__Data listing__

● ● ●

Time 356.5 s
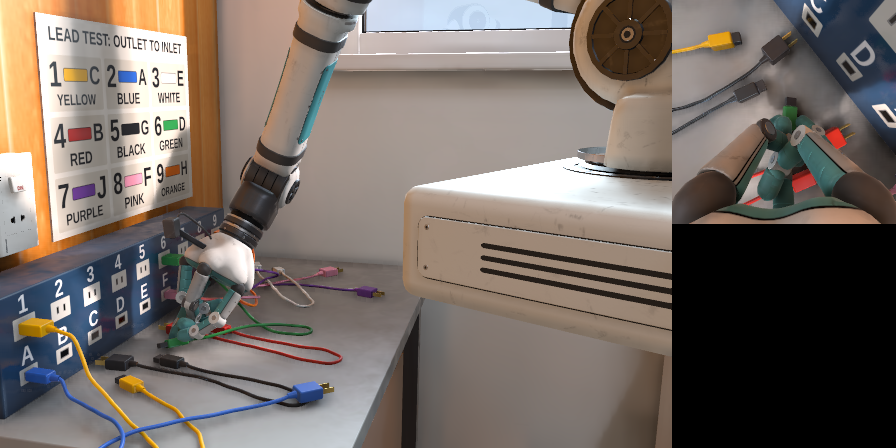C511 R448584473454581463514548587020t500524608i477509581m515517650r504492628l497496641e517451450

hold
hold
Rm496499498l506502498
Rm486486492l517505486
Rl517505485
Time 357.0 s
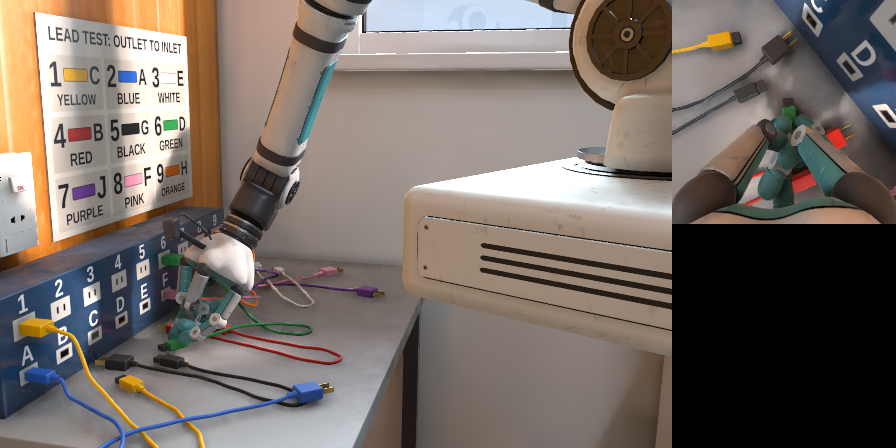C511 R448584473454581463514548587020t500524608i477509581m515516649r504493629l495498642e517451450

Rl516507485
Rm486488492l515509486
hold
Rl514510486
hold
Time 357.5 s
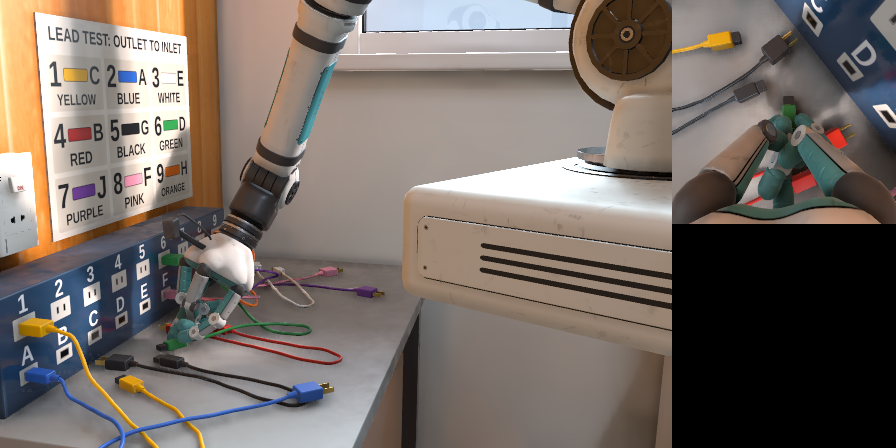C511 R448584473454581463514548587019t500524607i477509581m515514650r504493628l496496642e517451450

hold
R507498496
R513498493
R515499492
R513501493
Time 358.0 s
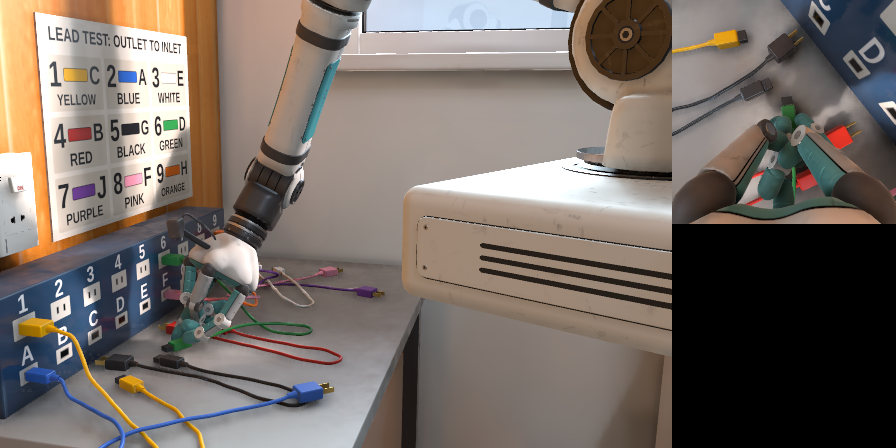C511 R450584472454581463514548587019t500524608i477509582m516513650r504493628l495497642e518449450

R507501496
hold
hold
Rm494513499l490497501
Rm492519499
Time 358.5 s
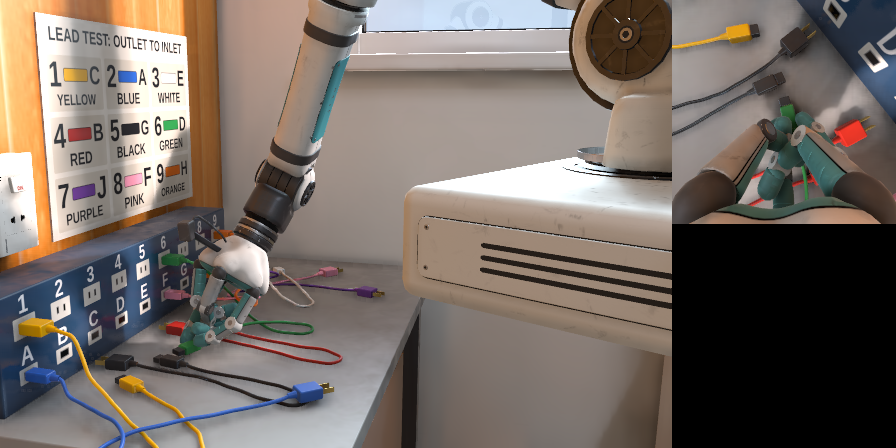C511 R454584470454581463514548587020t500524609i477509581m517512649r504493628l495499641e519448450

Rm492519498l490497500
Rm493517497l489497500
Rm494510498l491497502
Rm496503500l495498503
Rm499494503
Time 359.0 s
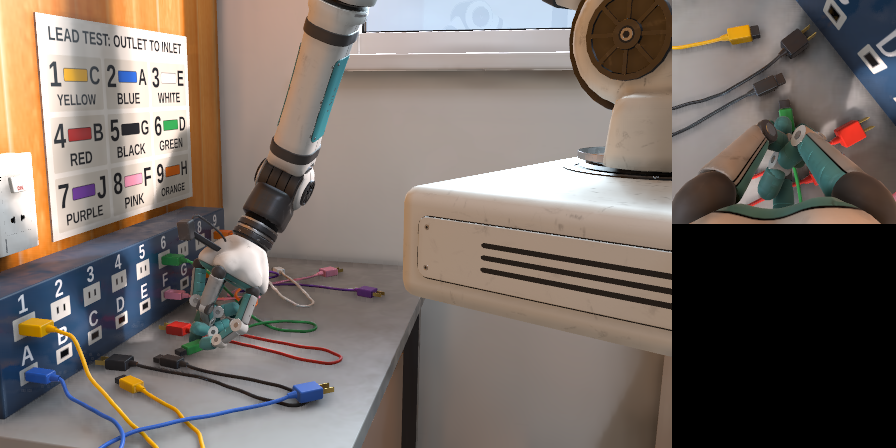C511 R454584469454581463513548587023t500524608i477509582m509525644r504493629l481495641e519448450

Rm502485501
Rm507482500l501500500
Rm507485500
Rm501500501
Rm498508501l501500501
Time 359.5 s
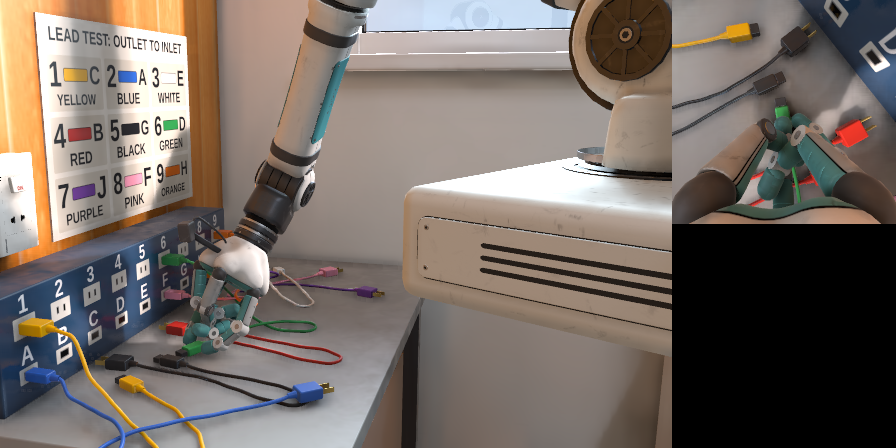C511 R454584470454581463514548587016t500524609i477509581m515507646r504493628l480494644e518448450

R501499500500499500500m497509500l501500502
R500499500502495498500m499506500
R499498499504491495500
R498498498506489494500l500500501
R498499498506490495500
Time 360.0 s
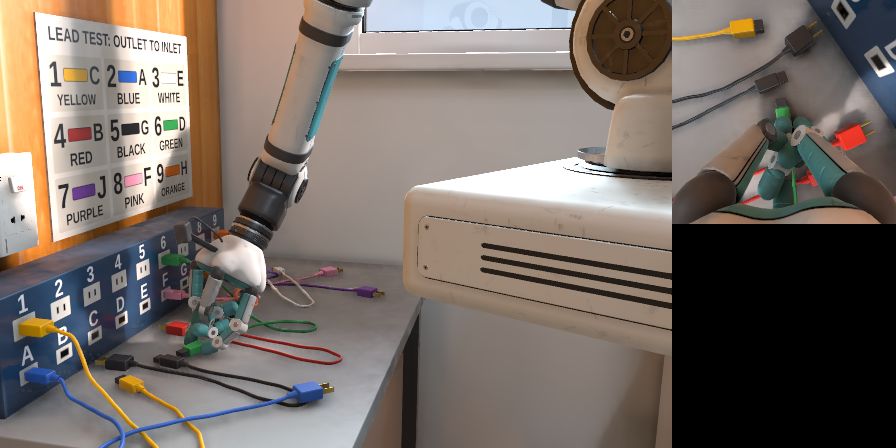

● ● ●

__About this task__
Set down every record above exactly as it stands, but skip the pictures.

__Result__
Time 356.5 s
C511 R448584473454581463514548587020t500524608i477509581m515517650r504492628l497496641e517451450

hold
hold
Rm496499498l506502498
Rm486486492l517505486
Rl517505485
Time 357.0 s
C511 R448584473454581463514548587020t500524608i477509581m515516649r504493629l495498642e517451450

Rl516507485
Rm486488492l515509486
hold
Rl514510486
hold
Time 357.5 s
C511 R448584473454581463514548587019t500524607i477509581m515514650r504493628l496496642e517451450

hold
R507498496
R513498493
R515499492
R513501493
Time 358.0 s
C511 R450584472454581463514548587019t500524608i477509582m516513650r504493628l495497642e518449450

R507501496
hold
hold
Rm494513499l490497501
Rm492519499
Time 358.5 s
C511 R454584470454581463514548587020t500524609i477509581m517512649r504493628l495499641e519448450

Rm492519498l490497500
Rm493517497l489497500
Rm494510498l491497502
Rm496503500l495498503
Rm499494503
Time 359.0 s
C511 R454584469454581463513548587023t500524608i477509582m509525644r504493629l481495641e519448450

Rm502485501
Rm507482500l501500500
Rm507485500
Rm501500501
Rm498508501l501500501
Time 359.5 s
C511 R454584470454581463514548587016t500524609i477509581m515507646r504493628l480494644e518448450

R501499500500499500500m497509500l501500502
R500499500502495498500m499506500
R499498499504491495500
R498498498506489494500l500500501
R498499498506490495500
Time 360.0 s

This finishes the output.